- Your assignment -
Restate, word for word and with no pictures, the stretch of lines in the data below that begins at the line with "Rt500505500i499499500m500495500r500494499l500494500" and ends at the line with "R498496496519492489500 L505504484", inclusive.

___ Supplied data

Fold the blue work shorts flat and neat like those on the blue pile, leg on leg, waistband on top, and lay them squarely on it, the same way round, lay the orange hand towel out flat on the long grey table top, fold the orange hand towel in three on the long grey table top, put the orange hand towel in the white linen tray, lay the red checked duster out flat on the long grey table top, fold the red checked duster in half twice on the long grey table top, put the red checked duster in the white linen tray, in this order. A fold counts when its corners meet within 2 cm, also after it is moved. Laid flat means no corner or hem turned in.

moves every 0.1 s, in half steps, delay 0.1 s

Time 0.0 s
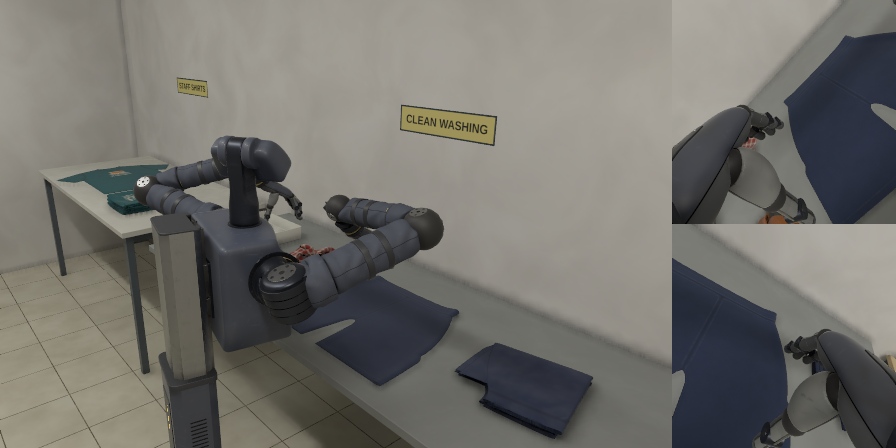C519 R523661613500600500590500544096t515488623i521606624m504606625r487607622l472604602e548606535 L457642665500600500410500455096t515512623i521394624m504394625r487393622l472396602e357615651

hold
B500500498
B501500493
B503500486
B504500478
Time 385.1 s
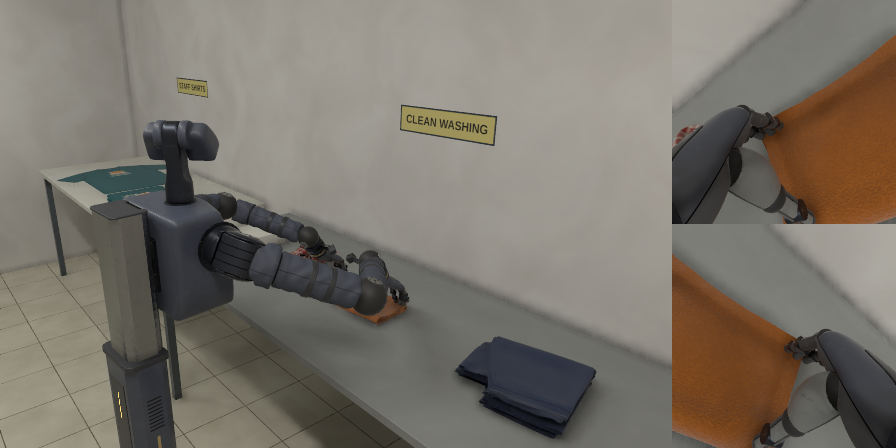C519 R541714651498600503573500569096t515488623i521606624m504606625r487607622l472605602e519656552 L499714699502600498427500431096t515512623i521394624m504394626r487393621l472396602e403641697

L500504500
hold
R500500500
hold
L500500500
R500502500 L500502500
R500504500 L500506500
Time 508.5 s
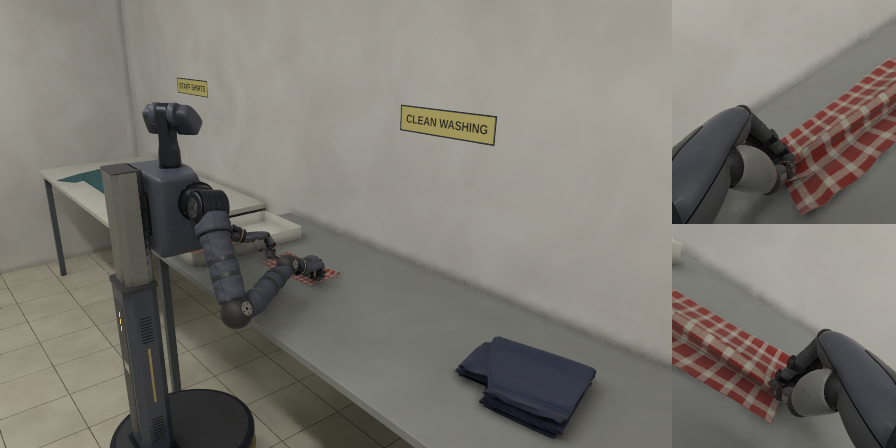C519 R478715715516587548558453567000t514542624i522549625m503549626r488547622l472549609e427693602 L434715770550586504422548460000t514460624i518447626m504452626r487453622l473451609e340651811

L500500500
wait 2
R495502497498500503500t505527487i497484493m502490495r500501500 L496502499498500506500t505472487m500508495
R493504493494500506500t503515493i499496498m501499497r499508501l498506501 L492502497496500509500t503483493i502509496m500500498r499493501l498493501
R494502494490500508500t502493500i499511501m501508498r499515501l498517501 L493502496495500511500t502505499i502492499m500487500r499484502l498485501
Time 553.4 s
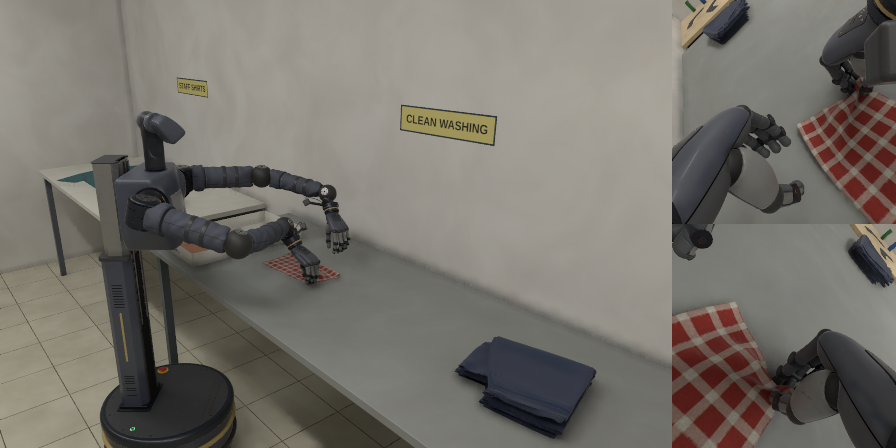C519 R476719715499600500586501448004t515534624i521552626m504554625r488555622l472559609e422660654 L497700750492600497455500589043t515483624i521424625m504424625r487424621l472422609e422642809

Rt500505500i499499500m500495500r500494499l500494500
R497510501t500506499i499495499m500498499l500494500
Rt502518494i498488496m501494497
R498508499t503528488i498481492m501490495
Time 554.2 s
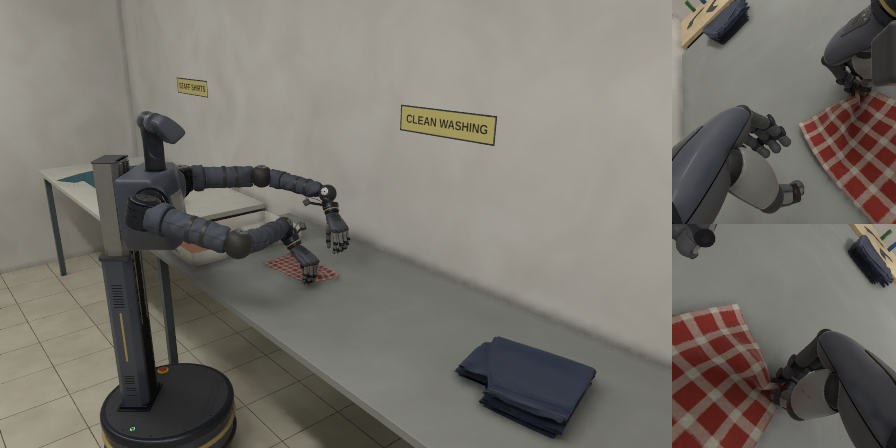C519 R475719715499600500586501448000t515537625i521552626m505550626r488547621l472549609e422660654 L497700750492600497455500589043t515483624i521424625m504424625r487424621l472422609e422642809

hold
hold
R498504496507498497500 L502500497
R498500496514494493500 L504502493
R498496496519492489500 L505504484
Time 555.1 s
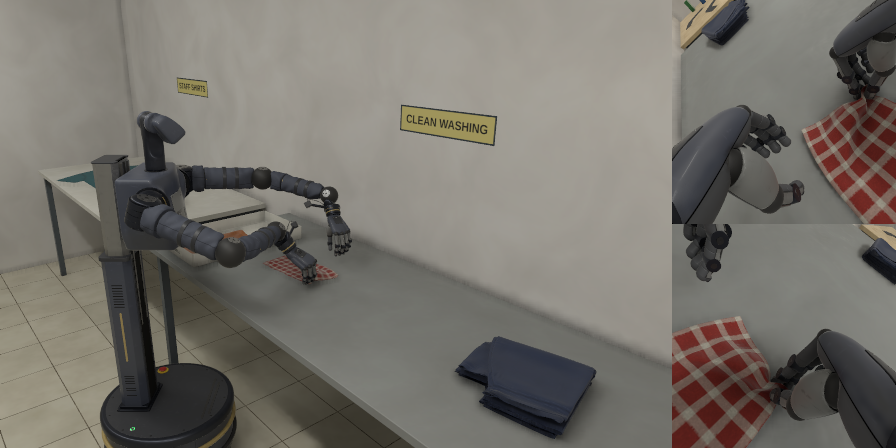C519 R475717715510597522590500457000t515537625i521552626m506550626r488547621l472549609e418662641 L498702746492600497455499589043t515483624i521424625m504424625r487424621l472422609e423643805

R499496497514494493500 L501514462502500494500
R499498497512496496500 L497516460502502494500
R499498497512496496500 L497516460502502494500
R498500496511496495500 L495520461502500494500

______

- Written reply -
Rt500505500i499499500m500495500r500494499l500494500
R497510501t500506499i499495499m500498499l500494500
Rt502518494i498488496m501494497
R498508499t503528488i498481492m501490495
Time 554.2 s
C519 R475719715499600500586501448000t515537625i521552626m505550626r488547621l472549609e422660654 L497700750492600497455500589043t515483624i521424625m504424625r487424621l472422609e422642809

hold
hold
R498504496507498497500 L502500497
R498500496514494493500 L504502493
R498496496519492489500 L505504484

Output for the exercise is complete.